Он запнулся, встретив недовольный взгляд Яроша, и услышал его голос:
— Товарищ Моравецкий позволяет себе неуместные шутки.
Моравецкий не сразу понял. На лбу у него выступили капли пота. Замечание Яроша так его огорчило, что пропала охота защищаться. Но защитник неожиданно нашелся: слово взял Дзялынец. Моравецкому при этом бросилась в глаза злорадная усмешка Постылло.
Дзялынец говорил, как всегда, путаными ироническими фразами, с многозначительными недомолвками. Он не просто опровергал обвинения Постылло, а как бы метил во что-то повыше, в более серьезного противника. Моравецкому это не нравилось, но он не сумел бы выразить свои чувства словами и беспомощно молчал.
После того заседания Дзялынец вышел вместе с ним и по дороге, в трамвае, сказал:
— Теперь мы с тобой, старик, в одинаковом положении. Будь готов к тому, что отныне ты у них на подозрении и за тобой будут следить.
— Зря ты вздумал за меня вступиться, — сокрушенно пробормотал Моравецкий. — И то, что ты говорил, неверно…
Дзялынец только усмехнулся.
Через несколько дней последовало распоряжение дирекции: работу исторического кружка пока приостановить, а профессору Моравецкому строго придерживаться программы.
— Впредь осторожнее выбирайте выражения, дорогой коллега, — сказал ему седой, всегда одетый в черное заместитель
Моравецкий был больно задет, однако ничем не показал этого. Он смотрел на Шнея, и за его плечами словно видел суровое, недоверчивое лицо Яроша.
— Передайте, пожалуйста, коллеге Ярошу, что такие постановления я считаю вредными, — отчеканил он спокойно и не спеша вышел из кабинета. С этого дня у него прибавилось двое врагов и еще одно разочарование.
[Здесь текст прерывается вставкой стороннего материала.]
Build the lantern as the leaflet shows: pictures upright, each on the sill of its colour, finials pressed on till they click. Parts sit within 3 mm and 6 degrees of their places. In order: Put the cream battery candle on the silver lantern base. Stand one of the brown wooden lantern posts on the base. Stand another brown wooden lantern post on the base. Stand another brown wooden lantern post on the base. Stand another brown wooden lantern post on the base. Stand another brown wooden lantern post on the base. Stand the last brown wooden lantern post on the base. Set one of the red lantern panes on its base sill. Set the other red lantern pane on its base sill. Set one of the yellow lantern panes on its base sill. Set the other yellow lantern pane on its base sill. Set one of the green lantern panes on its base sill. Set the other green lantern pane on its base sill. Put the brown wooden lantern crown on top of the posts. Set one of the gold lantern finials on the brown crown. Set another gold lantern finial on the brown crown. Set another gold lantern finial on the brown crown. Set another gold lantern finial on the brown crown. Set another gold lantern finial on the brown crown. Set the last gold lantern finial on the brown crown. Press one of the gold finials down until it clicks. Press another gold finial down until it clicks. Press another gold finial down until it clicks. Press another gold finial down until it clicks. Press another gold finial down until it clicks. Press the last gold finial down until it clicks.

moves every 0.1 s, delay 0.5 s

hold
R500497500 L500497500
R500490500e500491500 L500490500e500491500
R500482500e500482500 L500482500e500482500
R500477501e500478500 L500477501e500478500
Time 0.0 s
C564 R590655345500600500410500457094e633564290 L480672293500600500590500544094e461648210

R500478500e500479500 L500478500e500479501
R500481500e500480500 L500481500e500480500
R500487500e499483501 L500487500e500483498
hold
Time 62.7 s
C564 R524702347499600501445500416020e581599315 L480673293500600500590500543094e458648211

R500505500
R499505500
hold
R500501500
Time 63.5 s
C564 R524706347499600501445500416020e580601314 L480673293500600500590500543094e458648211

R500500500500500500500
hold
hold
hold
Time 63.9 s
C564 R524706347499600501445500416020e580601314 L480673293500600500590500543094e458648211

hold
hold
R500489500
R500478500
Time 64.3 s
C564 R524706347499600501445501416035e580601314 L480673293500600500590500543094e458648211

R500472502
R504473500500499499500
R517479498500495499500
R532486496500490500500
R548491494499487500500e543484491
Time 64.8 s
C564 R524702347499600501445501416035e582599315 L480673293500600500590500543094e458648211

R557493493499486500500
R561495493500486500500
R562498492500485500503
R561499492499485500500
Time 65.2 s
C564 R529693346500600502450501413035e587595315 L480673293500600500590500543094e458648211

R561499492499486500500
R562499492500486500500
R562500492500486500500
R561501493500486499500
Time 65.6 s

Иногда он упрекал себя за то, что неспособен дать должный отпор Дзялынцу. «Я пасую перед ним, — говорил он себе, — потому что у него цельное мировоззрение, а у меня — только моральные рефлексы». Он, в сущности, боролся с тем, чего еще и в себе самом не поборол окончательно. «Ты ошибаешься, — говорил он Дзялынцу, — ты неправ». А втайне беспомощно отбивался от всякого рода сомнений, которые Дзялынец умел превращать в целую систему политических обвинений, как будто даже обоснованных фактами. Да, в этом деле Дзялынец был весьма опытен!
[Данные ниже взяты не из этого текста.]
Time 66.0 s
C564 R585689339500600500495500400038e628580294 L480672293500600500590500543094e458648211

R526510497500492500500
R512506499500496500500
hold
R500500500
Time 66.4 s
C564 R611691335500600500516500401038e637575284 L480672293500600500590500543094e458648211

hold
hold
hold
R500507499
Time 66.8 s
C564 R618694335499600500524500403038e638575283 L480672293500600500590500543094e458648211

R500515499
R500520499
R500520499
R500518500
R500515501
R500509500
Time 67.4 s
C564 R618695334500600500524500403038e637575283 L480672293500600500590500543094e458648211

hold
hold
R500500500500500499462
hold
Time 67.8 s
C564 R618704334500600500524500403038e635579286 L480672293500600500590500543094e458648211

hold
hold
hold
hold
С того дня, когда у Дзялынца произошло столкновение с учениками из-за «Кануна весны», Моравецкий не вспоминал о нем и не задумывался над тем, какую позицию ему занять на предстоящем заседании педагогического совета. Не до того ему было: он спасал Кристину. На уроках он всматривался в лица мальчиков, видел устремленные на него взгляды. Кузьнар, Вейс, Свенцкий, Збоинский, другие… После того разговора в пустом классе они немного чуждались его, на уроках стояла тишина, его не перебивали, как прежде, не забрасывали вопросами. После звонка он выходил из класса один, никто не бежал за ним, никто его не останавливал. «Что это — сочувствие? Или разрыв?» — гадал про себя Моравецкий. Но и этот вопрос откладывал до выздоровления Кристины. Тогда он будет в состоянии что-то решить.
«Решить? Все решится, вероятно, под ножом хирурга. А я буду ожидать за стеной». Разве мог он сейчас о чем-то думать, что-то выяснять?
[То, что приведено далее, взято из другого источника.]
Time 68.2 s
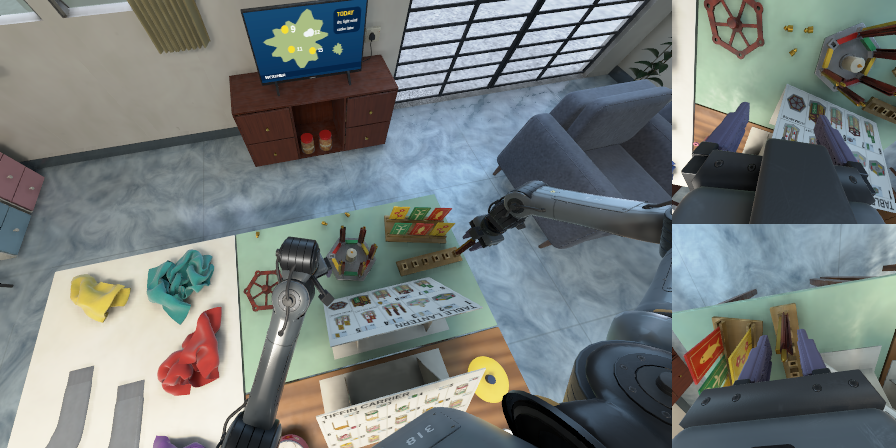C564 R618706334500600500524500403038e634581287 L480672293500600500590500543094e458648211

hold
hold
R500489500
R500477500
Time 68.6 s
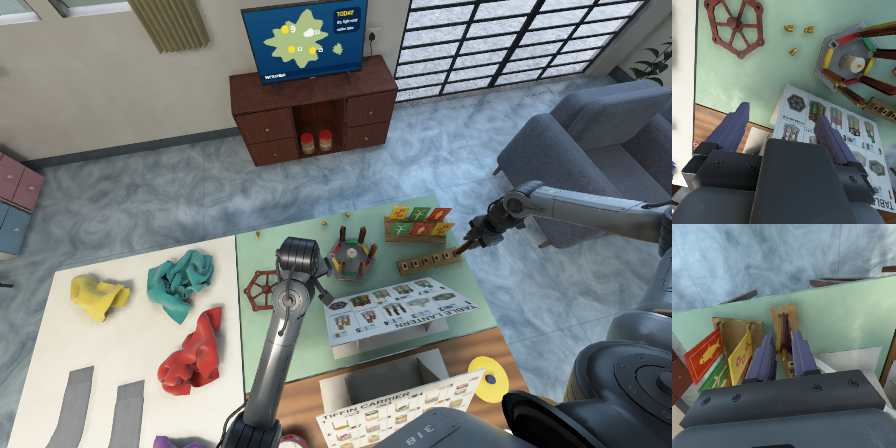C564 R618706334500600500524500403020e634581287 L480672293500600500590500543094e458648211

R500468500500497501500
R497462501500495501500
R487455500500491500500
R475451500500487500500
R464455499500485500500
Он снял очки и, моргая, смотрел в окно, по которому стекали струйки дождя. Мгла, ноябрь на дворе. Смутные очертания крыш, темные фигуры прохожих… Скрытое в тумане будущее близорукого человека…
Половина пятого. Он встал и при этом нечаянно толкнул соседний стул. Со стула упала газета. Моравецкий поднял ее и, наклонясь, прочел заголовок: ПРЕДЛОЖЕНИЯ ТРЕХ ДЕРЖАВ — МАНЕВР, ПРИКРЫВАЮЩИЙ ПОДГОТОВКУ НОВОЙ ВОЙНЫ.
Он пробежал глазами заметку. Война? В усталом мозгу мелькнула мысль: «Вот она, окончательная развязка». Но он тотчас отогнал эту мысль, как человек, который, собрав последние силы, отбрасывает врага.
Здание школы когда-то было увито диким виноградом, но после всех превратностей войны ему было уже не до щегольства. Ровные ряды окон придавали этому четырехэтажному дому вид большой клетки. Между ними серела облезлая стена, тут и там кусками живого мяса краснел обнажившийся кирпич. В дни восстания школа горела, но, к счастью, пожар удалось потушить. До января сорок пятого года в ней помещались казармы эсесовцев. Отступая из Варшавы, гитлеровцы не успели ее разрушить до основания.